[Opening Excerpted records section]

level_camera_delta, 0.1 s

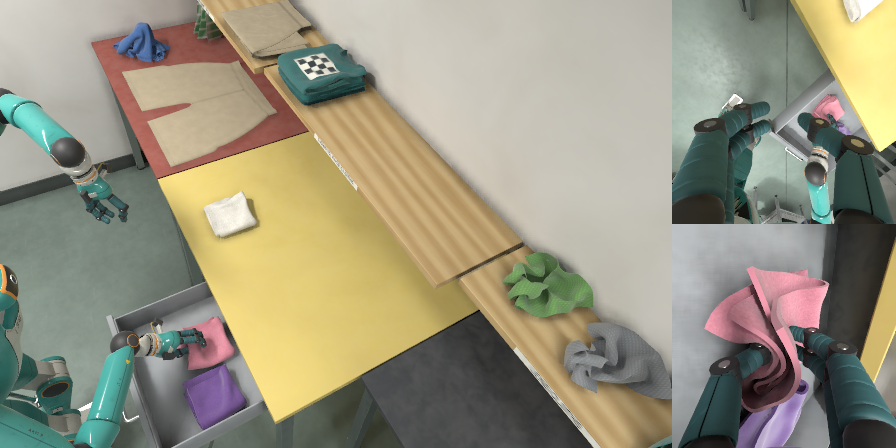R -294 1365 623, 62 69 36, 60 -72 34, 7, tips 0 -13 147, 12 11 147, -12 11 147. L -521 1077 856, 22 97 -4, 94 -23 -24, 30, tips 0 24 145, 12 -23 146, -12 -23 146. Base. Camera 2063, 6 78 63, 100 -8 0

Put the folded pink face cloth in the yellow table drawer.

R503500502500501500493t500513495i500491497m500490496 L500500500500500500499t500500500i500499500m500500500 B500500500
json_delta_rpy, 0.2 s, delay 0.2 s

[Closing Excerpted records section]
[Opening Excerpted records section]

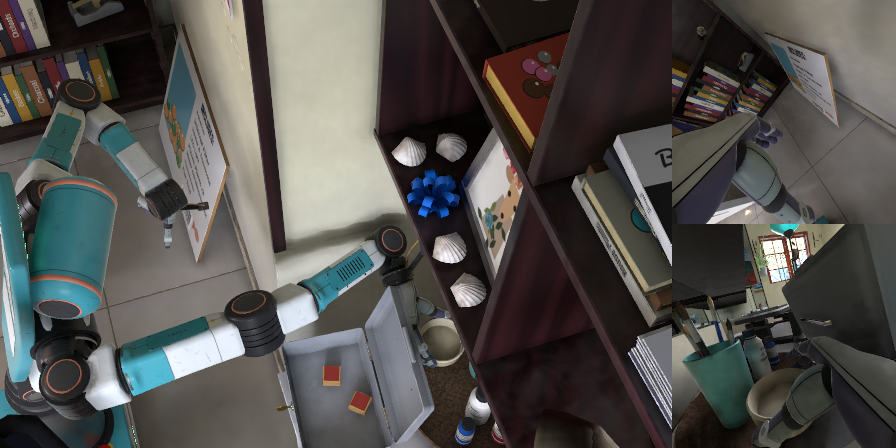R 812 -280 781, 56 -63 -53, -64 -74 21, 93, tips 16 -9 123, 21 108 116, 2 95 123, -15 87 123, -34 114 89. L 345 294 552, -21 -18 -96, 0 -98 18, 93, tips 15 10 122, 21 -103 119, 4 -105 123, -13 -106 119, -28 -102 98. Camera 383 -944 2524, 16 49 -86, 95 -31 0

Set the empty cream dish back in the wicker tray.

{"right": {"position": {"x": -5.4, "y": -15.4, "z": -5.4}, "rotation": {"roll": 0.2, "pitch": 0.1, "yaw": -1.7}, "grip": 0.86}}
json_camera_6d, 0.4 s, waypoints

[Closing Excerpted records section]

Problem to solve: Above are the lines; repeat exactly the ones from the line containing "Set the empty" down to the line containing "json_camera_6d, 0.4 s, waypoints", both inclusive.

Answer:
Set the empty cream dish back in the wicker tray.

{"right": {"position": {"x": -5.4, "y": -15.4, "z": -5.4}, "rotation": {"roll": 0.2, "pitch": 0.1, "yaw": -1.7}, "grip": 0.86}}
json_camera_6d, 0.4 s, waypoints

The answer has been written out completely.